A British woman was sentenced to three years in prison in Egypt on Tuesday after she was convicted of possessing controlled drugs and was awarded a fine equivalent of $5,611 by an Egyptian court.

Laura Plummer, 33, from Kingston upon Hull, was arrested at Hurghada airport in Hurghada, a city in the Red Sea Governorate of Egypt after police reportedly seized almost 300 tablets of tramadol from her suitcase.

In her statement to the police, Plummer said she had brought the painkillers for her Egyptian husband who had a chronic backache. She also said that she visited her husband about four times a year. Although tramadol is a legal drug in some other parts of the world, it could only be prescribed by medical professionals in Egypt and was said to be often obtained illegally.

Plummer, a shop assistant from Hull was charged with drug possession and smuggling. In her trial that started Monday, her lawyer claimed that she misunderstood a question in court and gave a response that seemed to be a confession. The mix-up happened after the court declined to use an interpreter appointed by Plummer’s defense team and instead called on a member of the bench to translate.

Lawyers also argued that the drug was not listed as illegal in the U.K. travel advisory.

“For someone to be found guilty of drug smuggling they have to be aware that they are possessing narcotics,” Plummer’s lawyer, Mohamed Othman, told Reuters. “Laura did not know that what she was carrying was a narcotic. This is pursuant to that tramadol 50mg is a painkiller in her country, England. When she brought the tramadol, she believed it was a painkiller.”

The Guardian reported that British diplomats were unable to intervene until after Plummer was sentenced.

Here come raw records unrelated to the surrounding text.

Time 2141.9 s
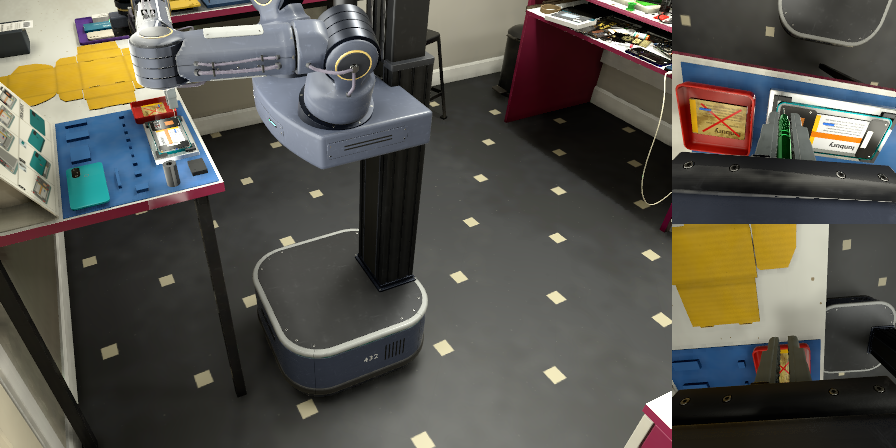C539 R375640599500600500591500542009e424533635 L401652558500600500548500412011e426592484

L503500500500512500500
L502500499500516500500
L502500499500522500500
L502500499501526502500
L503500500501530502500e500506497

However, Foreign Secretary Boris Johnson assured Karl Turner, a member of parliament from Hull, that he would continue to do everything he could to help her and her family, the report stated.

Turner, meanwhile, said Plummer’s sentence was a “massive blow” to her family and added it was clear that the “decent, honest and hardworking Hull woman” was not a drug trafficker and would not have realized the dangers of taking the painkillers into Egypt.

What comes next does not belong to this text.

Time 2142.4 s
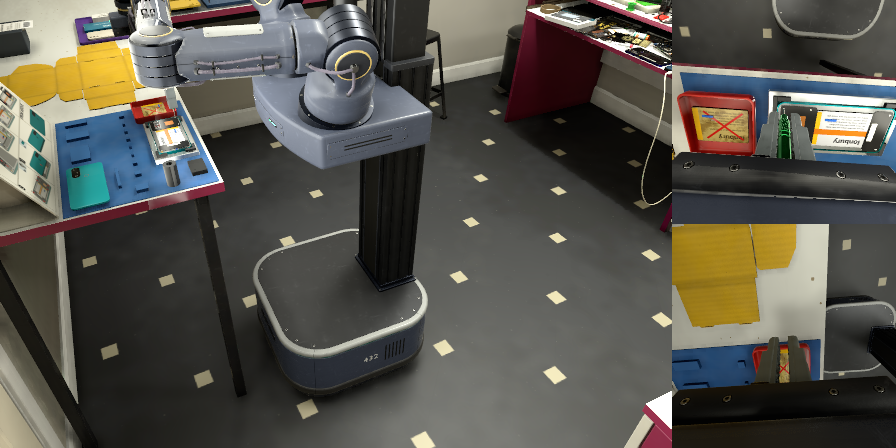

“Now that the judicial process has completed, I have no doubt that Foreign Office ministers will be making representations to their Egyptian ministerial counterparts to see what can be done to bring this shocking saga to an end,” he said. “Laura’s defense team are currently considering whether they should appeal and they have 60 days to lodge that appeal. I’m hoping good sense will finally prevail.”

Turner also requested for Foreign Office minister Alistair Burt push for Plummer to be transferred to a prison in Cairo instead of the one in Qena where she was sent to, so family visits could be made easier.

“It will take a while and she has to go back to the prison,” Roberta Synclair, Plummer’s mother, said while talking about plans for appealing the sentence.

“It’s not fair,” she added. “I was worried about her staying in the police custody; now she will be in the prison with criminal people.”